Rounding this value to 2400, we created 6 non-intersecting sets of size 400 sentences.
For this, we used the 4-word sentences 3 sentence/article as population and offered them to volunteers via translated/enhanced Excel sheets.
| No | Persona | [No](File Link) Error-Count/Rate |
| :-: | :---------------------------------- | :---------------------------------------- |
| 1 | Me (knows stuff) (TR/EN/DE) | [01](https://bit.ly/3NTiO3m) 7/ 1.75% & [02](https://bit.ly/44gFLCG) 5/ 1.25% | +
| 2 | Ret. radio speaker (TR) | [03](https://bit.ly/44iYIVm) 4/ 1.00% & [09](https://bit.ly/443Vci0) 4/ 1.00% | r
| 3 | Ret. pharmacist (TR/little EN) | [04](https://bit.ly/3NqfECF) 15/ 3.75% & [08](https://bit.ly/4301my9) 11/ 2.75% | r
| 4 | High school student (TR/EN) | [05](https://bit.ly/441EIGW) 14/ 3.50% |
| 5 | AI expert (TR/EN) | [06](https://bit.ly/3PzdxyP) 6/ 1.50% |
| 6 | Art historian (TR/little EN) | [07](https://bit.ly/3NSgxFp) 16/ 4.00% |
| 7 | Computer Engineer (TR/EN) | [10](https://bit.ly/3py3KPd) 4/ 1.00% |
Total errors / Total Sentences - Error rate: 86 / 4,000 - 2.15%
- Many of the errors are because of the low language/editor quality of the articles themselves, which just cannot be prevented with a word-level blocklist.
- The second major source is that some people did not use the Common Voice system and we did not give enough information about "readability", they rather evaluated the sentences like an editor preparing a text for print (e.g. saying "it will be better to put a comma here"). Therefore we re-scanned the results to correct some.
- Also, when disconnected from the content, some sentences can become not easy to understand.
After more iterations & black/whitelisting, using samples from max_words = 3:
| No | Persona | [No](File Link) Error-Count/Rate |
| :-: | :---------------------------------- | :---------------------------------------- |
| 1 | Me (knows stuff) (TR/EN/DE) | [11](https://bit.ly/44MBOGh) 11/ 2.75% |
| 2 | Ret. radio speaker (TR) | [12](https://bit.ly/3PPpuAM) 7/ 1.75% |
| 3 | Ret. pharmacist (TR/little EN) | [13](https://bit.ly/44phVFe) 15/ 3.75% |
| 7 | Computer Engineer (TR/EN) | [15](https://bit.ly/3NRYHRx) 14/ 3.50% |
Total errors / Total Sentences - Error rate: 47 / 1,600 - 2.94%
In general, the error rate becomes 134 / 5,600 = 2.39%
## Code additions/fixes
During the course, we needed some code changes/additions:
- Fix --strip-apostrophes code for non-standard apostrophes in [cvtools](https://github.com/dabinat/cvtools/pull/8)
- Add `max_characters` rule to [cv-sentence-extractor](https://github.com/common-voice/cv-sentence-extractor/pull/183)
- Add `stem_separator_regex` rule for enabling stem-word extraction from apostrophe suffixed words in [cv-sentence-extractor](https://github.com/common-voice/cv-sentence-extractor/pull/187)
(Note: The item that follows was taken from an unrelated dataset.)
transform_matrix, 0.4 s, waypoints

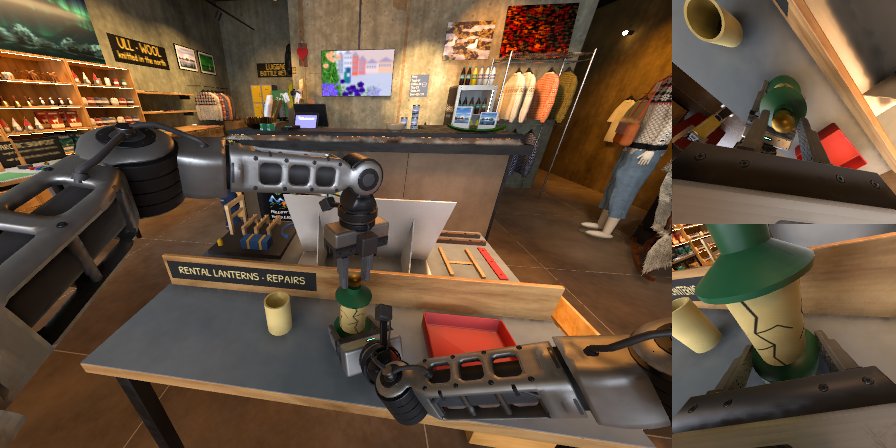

- Add `bracket_removal_list` rule: To remove parentheses/brackets and the content inside them from a sentence
Suggested additions:
- Rule: `replace_unicode` to regex-replace same-looking characters from other Unicode pages - e.g. written with Cyrillic keyboards. We had a lot of them and had to use the replace list. Many Turkic countries use these keyboards and some of the other Tuckic language Wiki articles got translated via campaigns. We found ~75k such words affecting ~25k sentences.